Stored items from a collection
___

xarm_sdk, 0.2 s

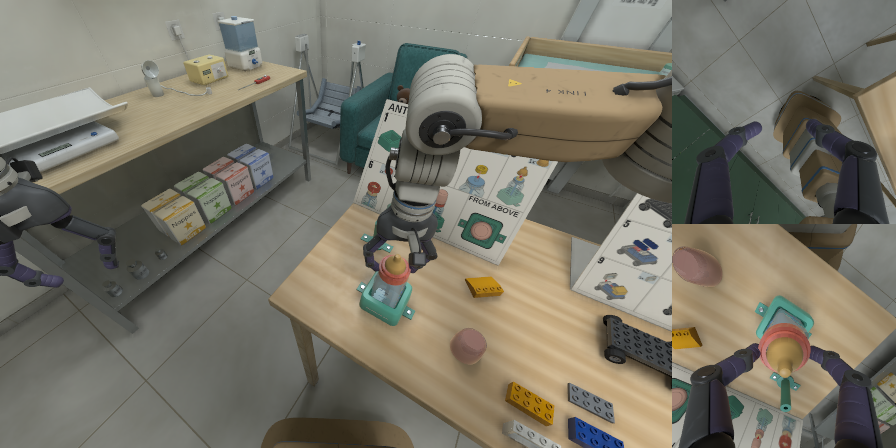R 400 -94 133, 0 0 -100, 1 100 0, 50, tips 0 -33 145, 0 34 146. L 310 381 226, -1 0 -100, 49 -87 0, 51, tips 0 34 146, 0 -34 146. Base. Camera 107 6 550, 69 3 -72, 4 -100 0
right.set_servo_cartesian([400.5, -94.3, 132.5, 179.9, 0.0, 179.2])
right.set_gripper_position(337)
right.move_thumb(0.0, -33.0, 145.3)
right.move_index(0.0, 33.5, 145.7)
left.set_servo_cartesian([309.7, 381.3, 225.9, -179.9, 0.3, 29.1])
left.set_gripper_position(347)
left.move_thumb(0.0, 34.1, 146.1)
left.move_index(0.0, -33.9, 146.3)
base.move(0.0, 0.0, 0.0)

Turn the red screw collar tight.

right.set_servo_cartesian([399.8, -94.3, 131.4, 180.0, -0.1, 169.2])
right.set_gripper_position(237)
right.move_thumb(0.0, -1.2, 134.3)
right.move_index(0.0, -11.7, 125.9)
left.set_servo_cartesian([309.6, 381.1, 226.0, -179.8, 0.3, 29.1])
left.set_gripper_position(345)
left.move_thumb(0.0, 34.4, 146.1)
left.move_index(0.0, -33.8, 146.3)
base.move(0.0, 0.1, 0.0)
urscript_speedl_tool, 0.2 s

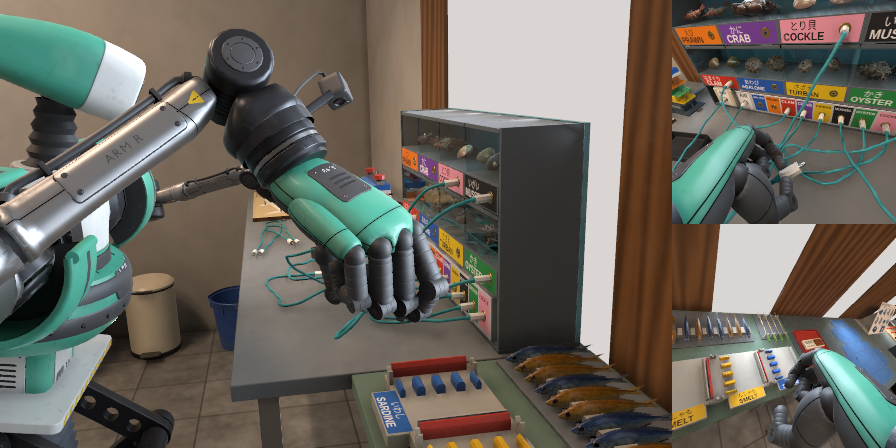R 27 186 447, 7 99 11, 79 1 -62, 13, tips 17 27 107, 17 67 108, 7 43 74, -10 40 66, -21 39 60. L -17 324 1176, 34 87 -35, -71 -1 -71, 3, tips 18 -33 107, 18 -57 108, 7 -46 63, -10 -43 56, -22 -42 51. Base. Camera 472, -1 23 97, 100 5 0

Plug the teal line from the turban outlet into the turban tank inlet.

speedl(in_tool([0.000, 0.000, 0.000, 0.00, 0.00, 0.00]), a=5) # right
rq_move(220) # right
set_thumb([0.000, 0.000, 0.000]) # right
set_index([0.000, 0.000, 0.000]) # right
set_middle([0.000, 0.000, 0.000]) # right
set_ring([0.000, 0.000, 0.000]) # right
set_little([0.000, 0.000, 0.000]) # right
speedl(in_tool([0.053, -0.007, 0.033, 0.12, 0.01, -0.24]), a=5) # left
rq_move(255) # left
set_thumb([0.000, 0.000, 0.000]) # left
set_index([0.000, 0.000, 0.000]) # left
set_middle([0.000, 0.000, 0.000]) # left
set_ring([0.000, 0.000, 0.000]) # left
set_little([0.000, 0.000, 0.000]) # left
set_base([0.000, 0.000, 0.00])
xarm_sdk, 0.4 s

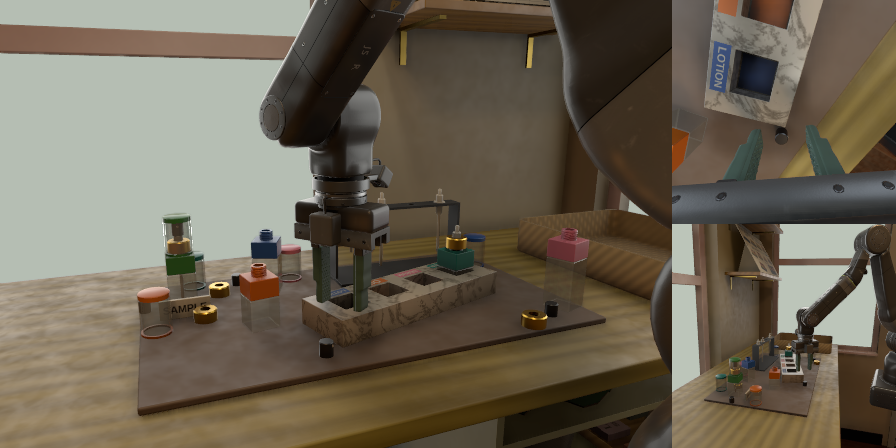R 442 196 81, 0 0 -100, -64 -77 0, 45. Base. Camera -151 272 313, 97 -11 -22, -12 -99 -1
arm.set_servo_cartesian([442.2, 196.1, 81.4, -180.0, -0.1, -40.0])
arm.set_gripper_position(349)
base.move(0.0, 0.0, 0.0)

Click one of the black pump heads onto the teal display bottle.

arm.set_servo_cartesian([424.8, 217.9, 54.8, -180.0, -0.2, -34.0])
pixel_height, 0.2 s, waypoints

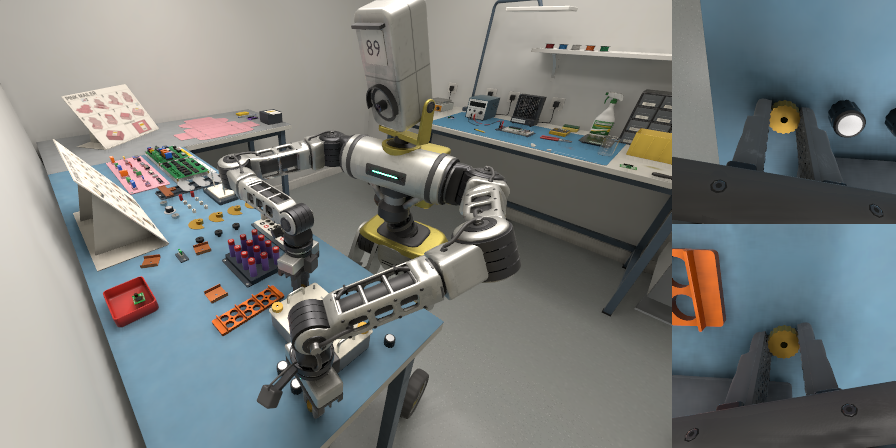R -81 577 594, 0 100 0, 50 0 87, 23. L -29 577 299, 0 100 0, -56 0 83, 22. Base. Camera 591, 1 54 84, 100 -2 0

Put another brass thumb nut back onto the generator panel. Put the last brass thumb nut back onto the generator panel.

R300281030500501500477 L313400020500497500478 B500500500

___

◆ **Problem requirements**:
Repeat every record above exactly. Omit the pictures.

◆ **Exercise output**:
xarm_sdk, 0.2 s

R 400 -94 133, 0 0 -100, 1 100 0, 50, tips 0 -33 145, 0 34 146. L 310 381 226, -1 0 -100, 49 -87 0, 51, tips 0 34 146, 0 -34 146. Base. Camera 107 6 550, 69 3 -72, 4 -100 0
right.set_servo_cartesian([400.5, -94.3, 132.5, 179.9, 0.0, 179.2])
right.set_gripper_position(337)
right.move_thumb(0.0, -33.0, 145.3)
right.move_index(0.0, 33.5, 145.7)
left.set_servo_cartesian([309.7, 381.3, 225.9, -179.9, 0.3, 29.1])
left.set_gripper_position(347)
left.move_thumb(0.0, 34.1, 146.1)
left.move_index(0.0, -33.9, 146.3)
base.move(0.0, 0.0, 0.0)

Turn the red screw collar tight.

right.set_servo_cartesian([399.8, -94.3, 131.4, 180.0, -0.1, 169.2])
right.set_gripper_position(237)
right.move_thumb(0.0, -1.2, 134.3)
right.move_index(0.0, -11.7, 125.9)
left.set_servo_cartesian([309.6, 381.1, 226.0, -179.8, 0.3, 29.1])
left.set_gripper_position(345)
left.move_thumb(0.0, 34.4, 146.1)
left.move_index(0.0, -33.8, 146.3)
base.move(0.0, 0.1, 0.0)
urscript_speedl_tool, 0.2 s

R 27 186 447, 7 99 11, 79 1 -62, 13, tips 17 27 107, 17 67 108, 7 43 74, -10 40 66, -21 39 60. L -17 324 1176, 34 87 -35, -71 -1 -71, 3, tips 18 -33 107, 18 -57 108, 7 -46 63, -10 -43 56, -22 -42 51. Base. Camera 472, -1 23 97, 100 5 0

Plug the teal line from the turban outlet into the turban tank inlet.

speedl(in_tool([0.000, 0.000, 0.000, 0.00, 0.00, 0.00]), a=5) # right
rq_move(220) # right
set_thumb([0.000, 0.000, 0.000]) # right
set_index([0.000, 0.000, 0.000]) # right
set_middle([0.000, 0.000, 0.000]) # right
set_ring([0.000, 0.000, 0.000]) # right
set_little([0.000, 0.000, 0.000]) # right
speedl(in_tool([0.053, -0.007, 0.033, 0.12, 0.01, -0.24]), a=5) # left
rq_move(255) # left
set_thumb([0.000, 0.000, 0.000]) # left
set_index([0.000, 0.000, 0.000]) # left
set_middle([0.000, 0.000, 0.000]) # left
set_ring([0.000, 0.000, 0.000]) # left
set_little([0.000, 0.000, 0.000]) # left
set_base([0.000, 0.000, 0.00])
xarm_sdk, 0.4 s

R 442 196 81, 0 0 -100, -64 -77 0, 45. Base. Camera -151 272 313, 97 -11 -22, -12 -99 -1
arm.set_servo_cartesian([442.2, 196.1, 81.4, -180.0, -0.1, -40.0])
arm.set_gripper_position(349)
base.move(0.0, 0.0, 0.0)

Click one of the black pump heads onto the teal display bottle.

arm.set_servo_cartesian([424.8, 217.9, 54.8, -180.0, -0.2, -34.0])
pixel_height, 0.2 s, waypoints

R -81 577 594, 0 100 0, 50 0 87, 23. L -29 577 299, 0 100 0, -56 0 83, 22. Base. Camera 591, 1 54 84, 100 -2 0

Put another brass thumb nut back onto the generator panel. Put the last brass thumb nut back onto the generator panel.

R300281030500501500477 L313400020500497500478 B500500500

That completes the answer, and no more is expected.